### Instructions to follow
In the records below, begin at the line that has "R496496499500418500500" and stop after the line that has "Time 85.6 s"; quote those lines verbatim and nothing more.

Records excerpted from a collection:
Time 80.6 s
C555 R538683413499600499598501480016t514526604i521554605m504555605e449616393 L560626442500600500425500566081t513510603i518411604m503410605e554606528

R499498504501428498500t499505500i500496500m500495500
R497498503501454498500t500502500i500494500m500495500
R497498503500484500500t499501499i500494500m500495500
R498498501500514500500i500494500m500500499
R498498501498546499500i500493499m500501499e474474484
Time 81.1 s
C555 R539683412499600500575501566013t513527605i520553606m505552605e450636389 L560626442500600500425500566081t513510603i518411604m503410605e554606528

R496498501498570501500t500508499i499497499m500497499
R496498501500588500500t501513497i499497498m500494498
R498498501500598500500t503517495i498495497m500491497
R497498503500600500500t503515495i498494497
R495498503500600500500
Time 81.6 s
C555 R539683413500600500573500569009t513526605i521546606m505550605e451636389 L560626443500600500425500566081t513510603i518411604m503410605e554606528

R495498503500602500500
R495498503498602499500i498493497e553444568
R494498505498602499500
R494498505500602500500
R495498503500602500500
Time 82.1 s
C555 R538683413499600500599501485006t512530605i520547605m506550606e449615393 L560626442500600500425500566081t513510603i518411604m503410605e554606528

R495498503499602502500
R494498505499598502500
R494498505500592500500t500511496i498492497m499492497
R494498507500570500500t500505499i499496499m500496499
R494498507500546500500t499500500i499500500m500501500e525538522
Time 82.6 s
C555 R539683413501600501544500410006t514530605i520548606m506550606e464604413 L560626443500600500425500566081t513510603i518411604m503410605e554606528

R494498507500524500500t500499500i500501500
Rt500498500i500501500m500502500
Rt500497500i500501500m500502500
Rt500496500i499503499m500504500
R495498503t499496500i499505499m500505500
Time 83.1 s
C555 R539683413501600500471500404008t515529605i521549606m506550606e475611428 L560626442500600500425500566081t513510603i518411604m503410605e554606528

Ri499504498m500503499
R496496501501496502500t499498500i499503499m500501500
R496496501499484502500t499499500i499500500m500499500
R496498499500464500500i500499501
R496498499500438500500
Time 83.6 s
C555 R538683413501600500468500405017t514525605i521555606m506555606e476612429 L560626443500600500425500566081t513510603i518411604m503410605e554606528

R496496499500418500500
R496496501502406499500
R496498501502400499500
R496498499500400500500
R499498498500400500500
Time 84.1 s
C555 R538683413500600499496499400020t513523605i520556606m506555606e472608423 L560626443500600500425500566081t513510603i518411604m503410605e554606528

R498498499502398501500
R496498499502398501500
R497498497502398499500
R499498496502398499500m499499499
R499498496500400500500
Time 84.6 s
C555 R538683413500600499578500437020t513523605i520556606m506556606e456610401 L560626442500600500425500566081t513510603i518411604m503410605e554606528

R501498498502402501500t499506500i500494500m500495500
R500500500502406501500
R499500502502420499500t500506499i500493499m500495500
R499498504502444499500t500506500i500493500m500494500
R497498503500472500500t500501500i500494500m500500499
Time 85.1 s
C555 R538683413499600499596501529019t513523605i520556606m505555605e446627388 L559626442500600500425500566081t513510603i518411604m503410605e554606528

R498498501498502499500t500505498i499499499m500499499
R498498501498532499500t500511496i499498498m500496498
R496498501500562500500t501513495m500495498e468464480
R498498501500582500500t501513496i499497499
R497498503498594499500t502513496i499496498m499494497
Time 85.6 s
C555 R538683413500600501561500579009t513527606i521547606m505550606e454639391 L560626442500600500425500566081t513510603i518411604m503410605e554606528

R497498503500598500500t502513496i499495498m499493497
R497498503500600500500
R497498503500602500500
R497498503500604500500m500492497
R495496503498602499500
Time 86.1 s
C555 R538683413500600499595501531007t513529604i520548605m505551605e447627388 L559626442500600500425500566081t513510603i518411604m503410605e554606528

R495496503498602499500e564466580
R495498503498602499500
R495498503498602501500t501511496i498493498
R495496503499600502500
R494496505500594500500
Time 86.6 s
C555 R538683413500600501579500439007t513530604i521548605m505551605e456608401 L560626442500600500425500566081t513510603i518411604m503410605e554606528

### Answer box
R496496499500418500500
R496496501502406499500
R496498501502400499500
R496498499500400500500
R499498498500400500500
Time 84.1 s
C555 R538683413500600499496499400020t513523605i520556606m506555606e472608423 L560626443500600500425500566081t513510603i518411604m503410605e554606528

R498498499502398501500
R496498499502398501500
R497498497502398499500
R499498496502398499500m499499499
R499498496500400500500
Time 84.6 s
C555 R538683413500600499578500437020t513523605i520556606m506556606e456610401 L560626442500600500425500566081t513510603i518411604m503410605e554606528

R501498498502402501500t499506500i500494500m500495500
R500500500502406501500
R499500502502420499500t500506499i500493499m500495500
R499498504502444499500t500506500i500493500m500494500
R497498503500472500500t500501500i500494500m500500499
Time 85.1 s
C555 R538683413499600499596501529019t513523605i520556606m505555605e446627388 L559626442500600500425500566081t513510603i518411604m503410605e554606528

R498498501498502499500t500505498i499499499m500499499
R498498501498532499500t500511496i499498498m500496498
R496498501500562500500t501513495m500495498e468464480
R498498501500582500500t501513496i499497499
R497498503498594499500t502513496i499496498m499494497
Time 85.6 s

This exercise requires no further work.